My youngest brother turns 30 in a few weeks, so I spent some time last week ordering my traditional "things that were also born the year you were born" gift that I like to do for decade birthdays.
It's a fun tradition, because it gives me some very real insight into what was happening in the world when someone was born, but also provides a unique form of connection. For example, I gifted my late aunt a copy of Charlotte's Web for her 70th birthday (which came out in her birth year), but also bought a copy for myself, so I could read it to my kids at the same time she read it to herself—a real-world connection anchored through 70-year-old prose.
What's interesting about doing these things for people who are younger than me (like my brother) is that I have very real memories associated with the birth of the very things that come up.
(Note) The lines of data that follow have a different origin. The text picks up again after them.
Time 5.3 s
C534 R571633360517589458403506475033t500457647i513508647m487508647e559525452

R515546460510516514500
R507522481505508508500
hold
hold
As an example, the year my brother was born was the same year The Mask, Dumb and Dumber, and Ace Ventura: Pet Detective came out (Jim Carrey was a busy man in '94). It's also the year The Crow, Reece's Peanut Butter Puffs, Virgil's Root Beer, Geocities, Amazon, Clerks, Yahoo! and Green Day's Dookie came out.
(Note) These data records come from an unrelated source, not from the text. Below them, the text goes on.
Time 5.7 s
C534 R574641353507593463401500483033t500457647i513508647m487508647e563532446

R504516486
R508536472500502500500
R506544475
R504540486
All things that, while I didn't necessarily consume them in '94, had a deep impact on my pre-teen and teenage years. It's just amazing to me how much can happen in a year, and how those things can have such a lasting effect on your life more than 30 years later.
I suppose that strange feeling of a deeper, personal connection to the rest of the world is partially why I love the history of personal computing and the internet. Those are events that have affected us all, and as an elder Millennial, I was privileged enough to grow up during the transition from the pre-Internet into the post-Internet one.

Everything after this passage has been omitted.